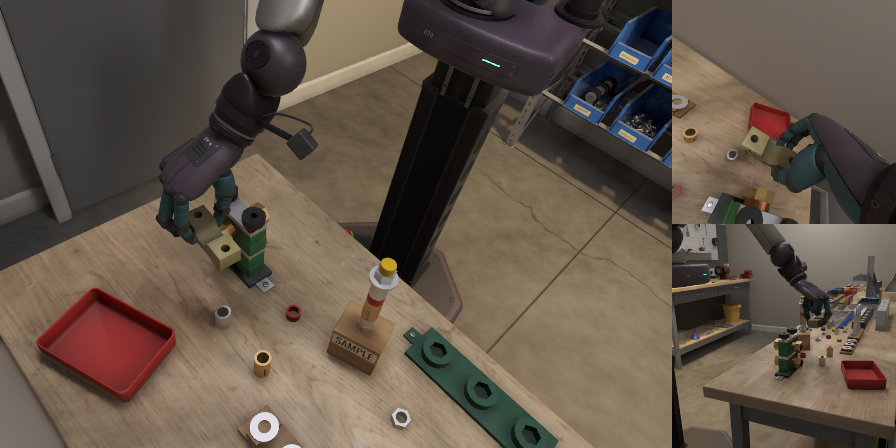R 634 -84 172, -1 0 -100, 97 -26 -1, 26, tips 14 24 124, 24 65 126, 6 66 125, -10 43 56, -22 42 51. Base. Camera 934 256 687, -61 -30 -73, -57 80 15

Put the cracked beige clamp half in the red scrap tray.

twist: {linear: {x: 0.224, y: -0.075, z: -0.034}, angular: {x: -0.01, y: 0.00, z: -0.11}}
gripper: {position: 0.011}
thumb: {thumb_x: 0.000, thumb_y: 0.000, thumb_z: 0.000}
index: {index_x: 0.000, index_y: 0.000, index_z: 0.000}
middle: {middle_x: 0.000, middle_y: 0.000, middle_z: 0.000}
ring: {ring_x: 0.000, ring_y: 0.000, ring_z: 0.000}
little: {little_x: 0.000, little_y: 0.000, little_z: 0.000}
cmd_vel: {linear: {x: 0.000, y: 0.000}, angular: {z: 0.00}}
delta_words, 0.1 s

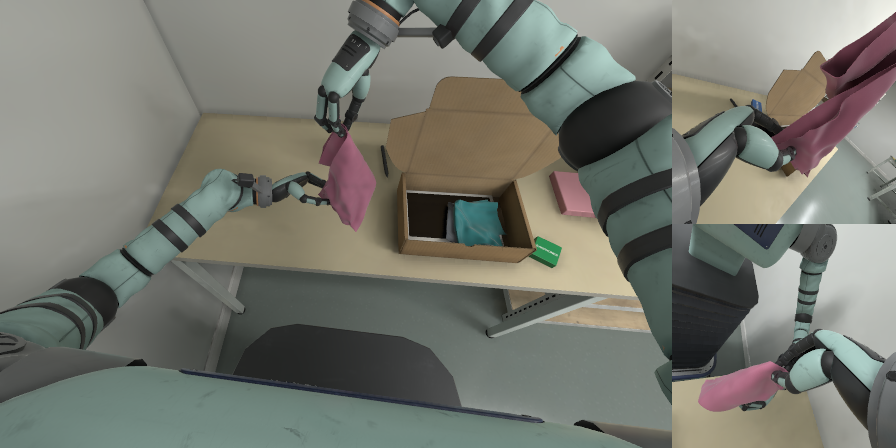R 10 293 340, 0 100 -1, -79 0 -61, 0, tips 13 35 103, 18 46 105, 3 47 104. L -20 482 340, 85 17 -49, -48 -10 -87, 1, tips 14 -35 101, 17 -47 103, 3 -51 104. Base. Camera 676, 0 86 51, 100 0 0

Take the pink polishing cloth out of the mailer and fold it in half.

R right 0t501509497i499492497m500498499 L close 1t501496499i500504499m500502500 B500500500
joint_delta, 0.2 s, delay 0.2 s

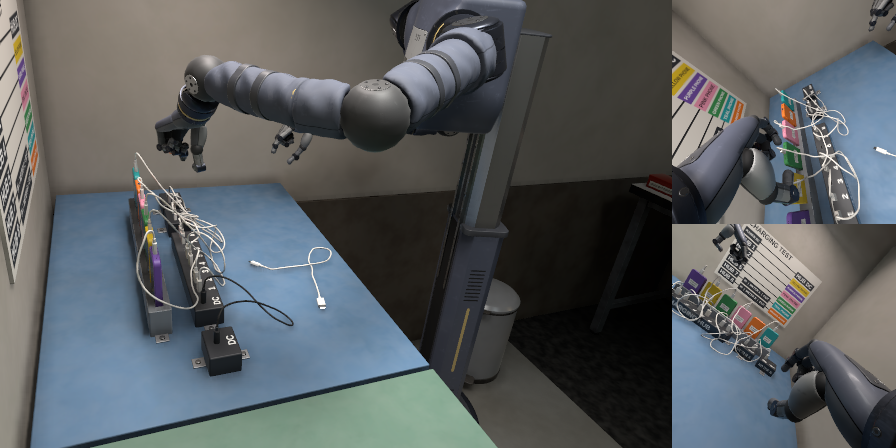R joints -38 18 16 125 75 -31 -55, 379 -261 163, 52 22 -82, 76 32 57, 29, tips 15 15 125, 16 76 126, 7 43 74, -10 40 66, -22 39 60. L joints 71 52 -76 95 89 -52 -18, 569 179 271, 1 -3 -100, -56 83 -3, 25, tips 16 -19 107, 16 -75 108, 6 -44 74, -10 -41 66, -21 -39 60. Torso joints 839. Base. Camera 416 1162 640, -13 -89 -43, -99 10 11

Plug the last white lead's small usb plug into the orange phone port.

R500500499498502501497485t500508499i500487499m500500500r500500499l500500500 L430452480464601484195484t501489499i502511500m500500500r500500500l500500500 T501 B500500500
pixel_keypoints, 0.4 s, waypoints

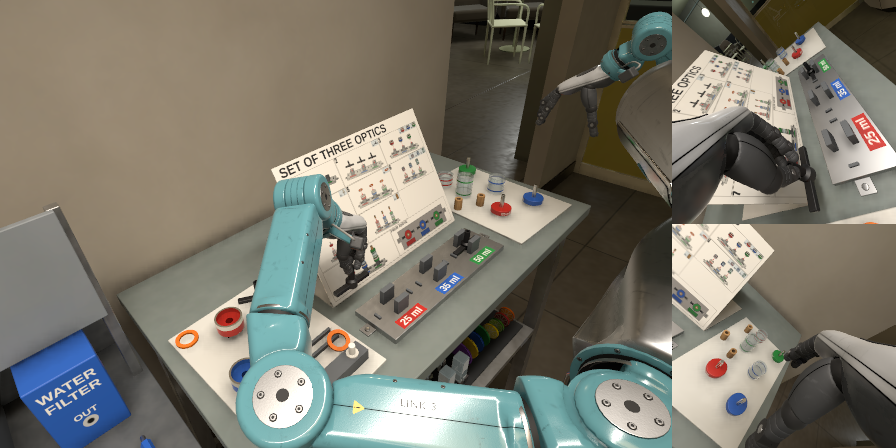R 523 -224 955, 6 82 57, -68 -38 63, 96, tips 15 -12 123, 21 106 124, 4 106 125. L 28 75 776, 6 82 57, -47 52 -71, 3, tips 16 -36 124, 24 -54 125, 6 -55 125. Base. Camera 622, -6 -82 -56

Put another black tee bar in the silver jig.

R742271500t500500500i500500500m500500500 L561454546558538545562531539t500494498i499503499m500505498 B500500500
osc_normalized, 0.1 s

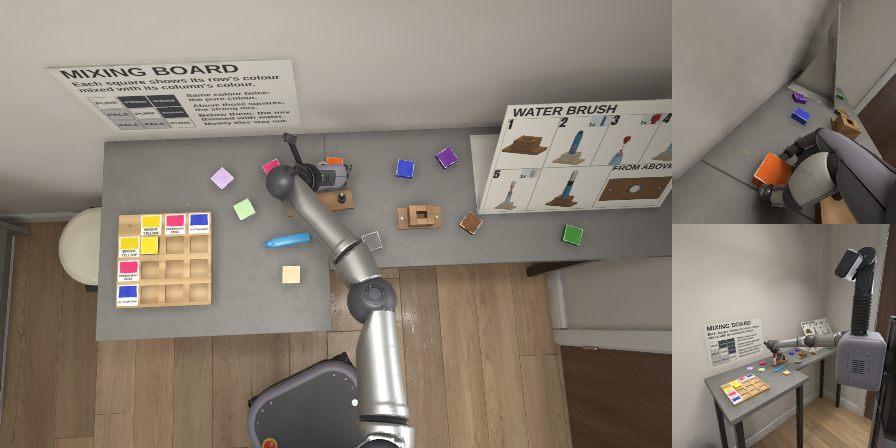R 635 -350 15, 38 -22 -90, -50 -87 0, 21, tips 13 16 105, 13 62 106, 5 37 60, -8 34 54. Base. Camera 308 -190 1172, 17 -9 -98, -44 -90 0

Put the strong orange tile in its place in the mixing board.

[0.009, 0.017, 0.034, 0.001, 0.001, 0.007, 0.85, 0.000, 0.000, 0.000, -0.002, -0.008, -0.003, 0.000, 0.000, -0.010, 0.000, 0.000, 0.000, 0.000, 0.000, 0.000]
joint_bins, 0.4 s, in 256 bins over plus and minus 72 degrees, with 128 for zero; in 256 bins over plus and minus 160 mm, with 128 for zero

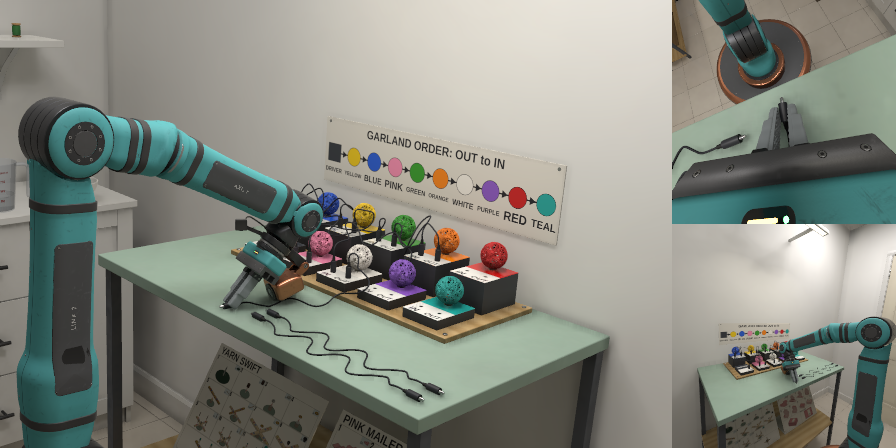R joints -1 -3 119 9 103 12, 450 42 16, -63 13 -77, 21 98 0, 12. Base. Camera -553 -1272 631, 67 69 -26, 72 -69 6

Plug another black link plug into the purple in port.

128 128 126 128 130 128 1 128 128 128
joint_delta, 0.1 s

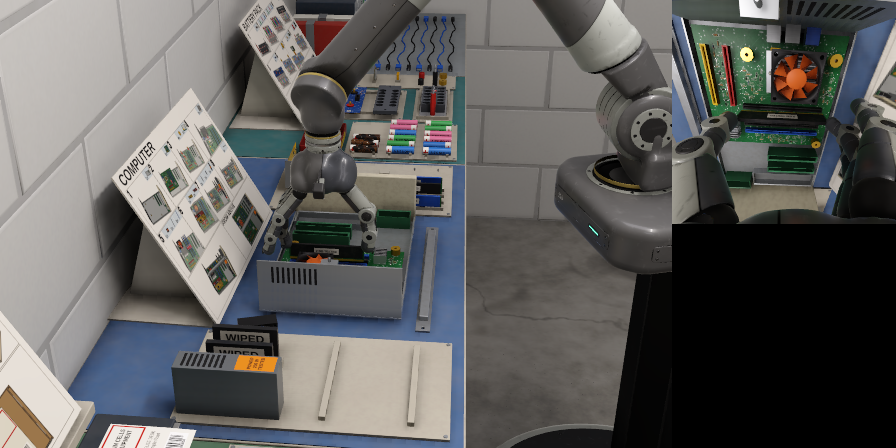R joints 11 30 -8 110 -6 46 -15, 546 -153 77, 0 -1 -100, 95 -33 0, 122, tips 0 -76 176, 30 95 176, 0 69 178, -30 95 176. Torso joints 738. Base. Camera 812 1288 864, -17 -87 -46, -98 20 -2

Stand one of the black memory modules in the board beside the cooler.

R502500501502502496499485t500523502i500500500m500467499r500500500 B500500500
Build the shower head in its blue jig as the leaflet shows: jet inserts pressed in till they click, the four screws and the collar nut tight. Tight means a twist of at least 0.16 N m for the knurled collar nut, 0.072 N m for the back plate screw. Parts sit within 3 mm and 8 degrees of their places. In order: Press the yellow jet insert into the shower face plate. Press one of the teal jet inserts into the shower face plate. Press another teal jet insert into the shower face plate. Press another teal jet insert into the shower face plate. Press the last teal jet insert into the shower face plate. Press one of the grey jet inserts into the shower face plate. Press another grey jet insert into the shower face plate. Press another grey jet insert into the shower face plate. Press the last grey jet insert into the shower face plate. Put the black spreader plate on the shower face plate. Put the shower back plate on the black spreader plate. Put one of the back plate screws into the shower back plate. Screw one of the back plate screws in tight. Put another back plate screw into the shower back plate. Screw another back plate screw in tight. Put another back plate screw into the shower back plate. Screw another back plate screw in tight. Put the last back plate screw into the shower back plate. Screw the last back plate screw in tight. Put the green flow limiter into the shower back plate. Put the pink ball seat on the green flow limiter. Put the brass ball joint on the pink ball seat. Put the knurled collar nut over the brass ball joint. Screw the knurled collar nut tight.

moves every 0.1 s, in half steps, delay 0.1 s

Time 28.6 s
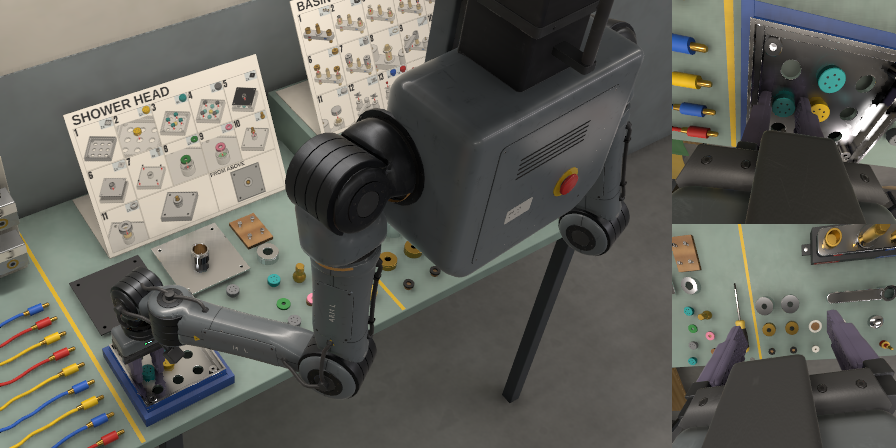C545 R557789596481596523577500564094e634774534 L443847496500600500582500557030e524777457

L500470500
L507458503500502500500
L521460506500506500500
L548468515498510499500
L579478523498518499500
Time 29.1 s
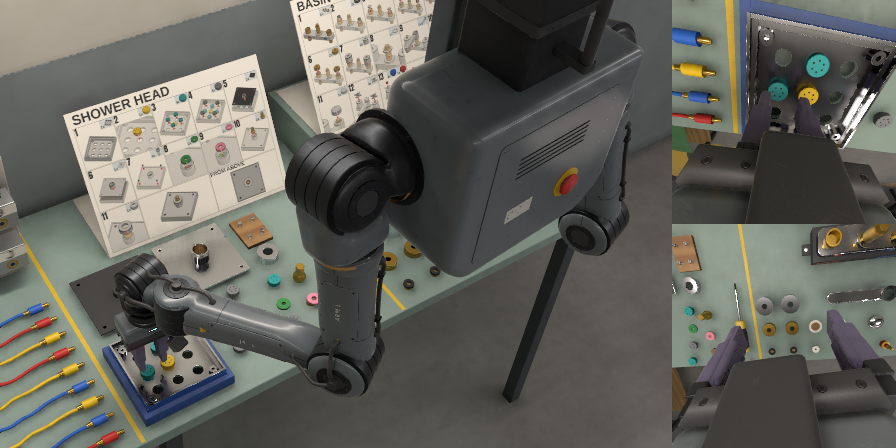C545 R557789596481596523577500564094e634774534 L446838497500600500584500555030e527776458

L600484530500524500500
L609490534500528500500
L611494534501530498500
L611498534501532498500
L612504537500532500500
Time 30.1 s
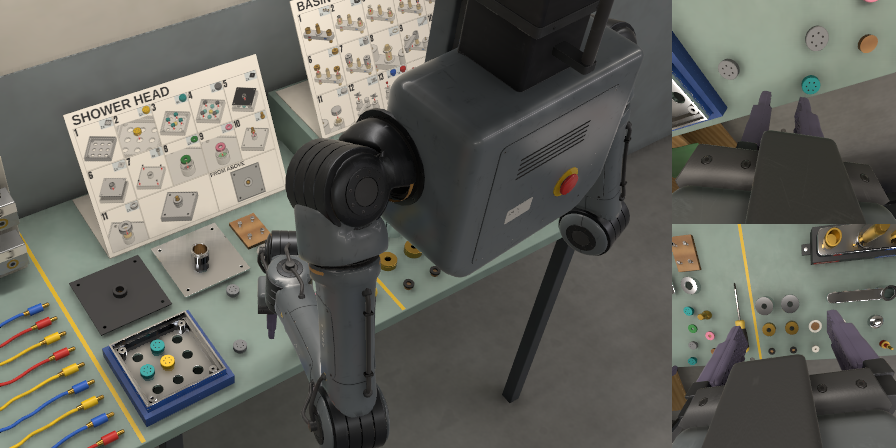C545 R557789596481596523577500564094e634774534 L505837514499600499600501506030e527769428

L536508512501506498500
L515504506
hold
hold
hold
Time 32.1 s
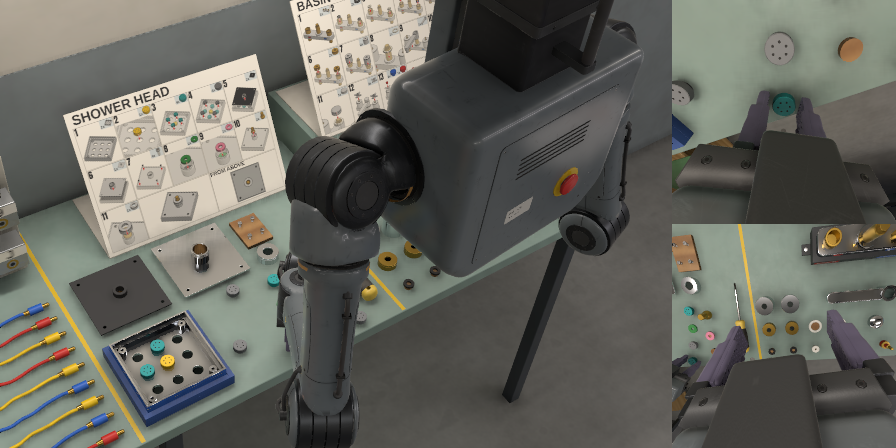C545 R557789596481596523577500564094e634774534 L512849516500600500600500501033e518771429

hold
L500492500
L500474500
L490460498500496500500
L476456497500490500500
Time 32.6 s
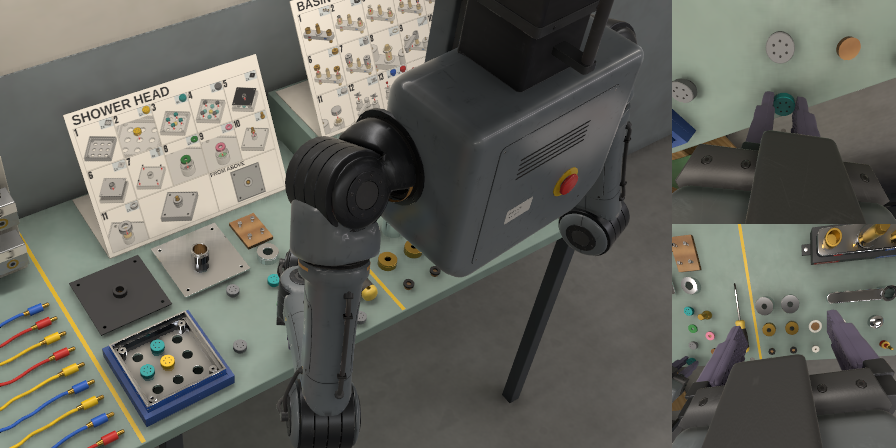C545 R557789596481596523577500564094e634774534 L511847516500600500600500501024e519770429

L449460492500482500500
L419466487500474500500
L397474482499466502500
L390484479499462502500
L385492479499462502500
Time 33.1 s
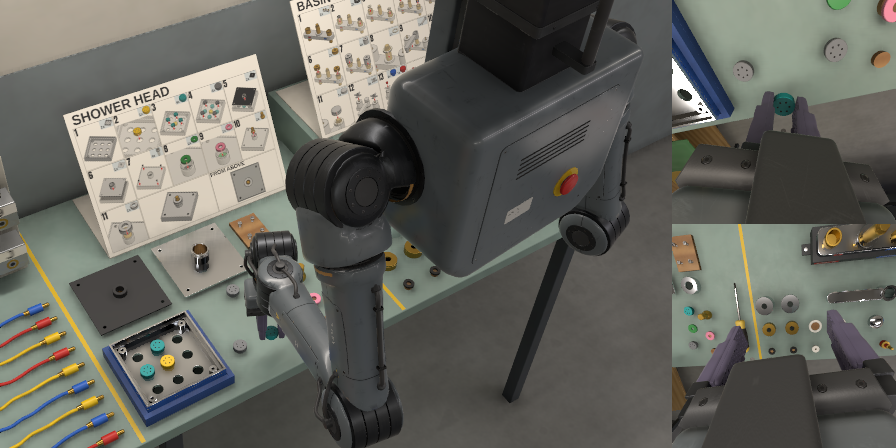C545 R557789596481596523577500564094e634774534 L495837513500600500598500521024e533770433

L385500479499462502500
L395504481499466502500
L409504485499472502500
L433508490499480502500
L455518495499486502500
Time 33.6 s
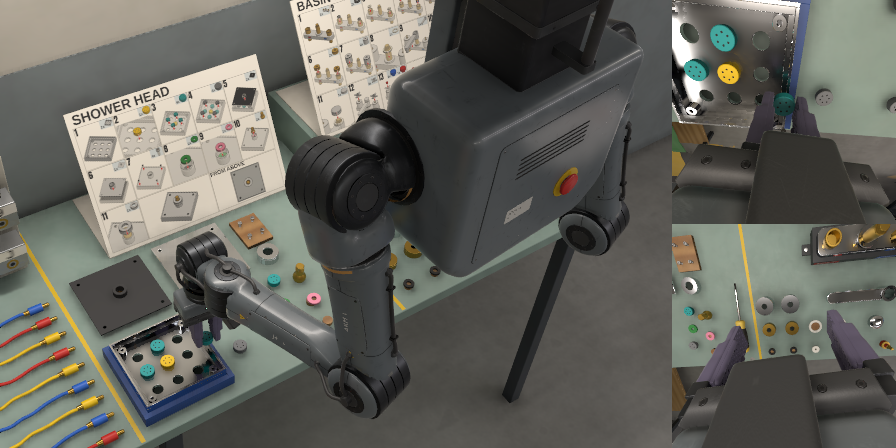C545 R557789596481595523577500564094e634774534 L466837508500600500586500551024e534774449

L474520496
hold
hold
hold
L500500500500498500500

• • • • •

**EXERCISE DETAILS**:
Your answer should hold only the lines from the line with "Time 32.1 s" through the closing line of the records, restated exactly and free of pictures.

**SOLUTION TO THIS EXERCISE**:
Time 32.1 s
C545 R557789596481596523577500564094e634774534 L512849516500600500600500501033e518771429

hold
L500492500
L500474500
L490460498500496500500
L476456497500490500500
Time 32.6 s
C545 R557789596481596523577500564094e634774534 L511847516500600500600500501024e519770429

L449460492500482500500
L419466487500474500500
L397474482499466502500
L390484479499462502500
L385492479499462502500
Time 33.1 s
C545 R557789596481596523577500564094e634774534 L495837513500600500598500521024e533770433

L385500479499462502500
L395504481499466502500
L409504485499472502500
L433508490499480502500
L455518495499486502500
Time 33.6 s
C545 R557789596481595523577500564094e634774534 L466837508500600500586500551024e534774449

L474520496
hold
hold
hold
L500500500500498500500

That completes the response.